Genome-Wide Comparative Functional Analyses Reveal Adaptations of Salmonella Sv. Newport to a Plant Colonization Lifestyle

Marcos H de Moraes et al. Front Microbiol. .
Free PMC article

Abstract

Outbreaks of salmonellosis linked to the consumption of vegetables have been disproportionately associated with strains of serovar Newport.

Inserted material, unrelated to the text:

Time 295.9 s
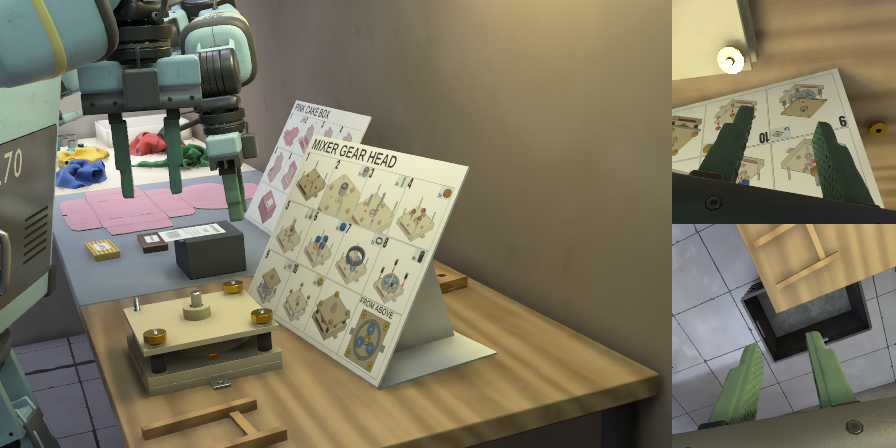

We tested the hypothesis that strains of sv. Newport have evolved unique adaptations to persistence in plants that are not shared by strains of other Salmonella serovars. We used a genome-wide mutant screen to compare growth in tomato fruit of a sv. Newport strain from an outbreak traced to tomatoes, and a sv. Typhimurium strain from animals. Most genes in the sv. Newport strain that were selected during persistence in tomatoes were shared with, and similarly selected in, the sv. Typhimurium strain. Many of their functions are linked to central metabolism, including amino acid biosynthetic pathways, iron acquisition, and maintenance of cell structure. One exception was a greater need for the core genes involved in purine metabolism in sv. Typhimurium than in sv. Newport. We discovered a gene, papA, that was unique to sv. Newport and contributed to the strain's fitness in tomatoes. The papA gene was present in about 25% of sv. Newport Group III genomes and generally absent from other Salmonella genomes. Homologs of papA were detected in the genomes of Pantoea, Dickeya, and Pectobacterium, members of the Enterobacteriacea family that can colonize both plants and animals.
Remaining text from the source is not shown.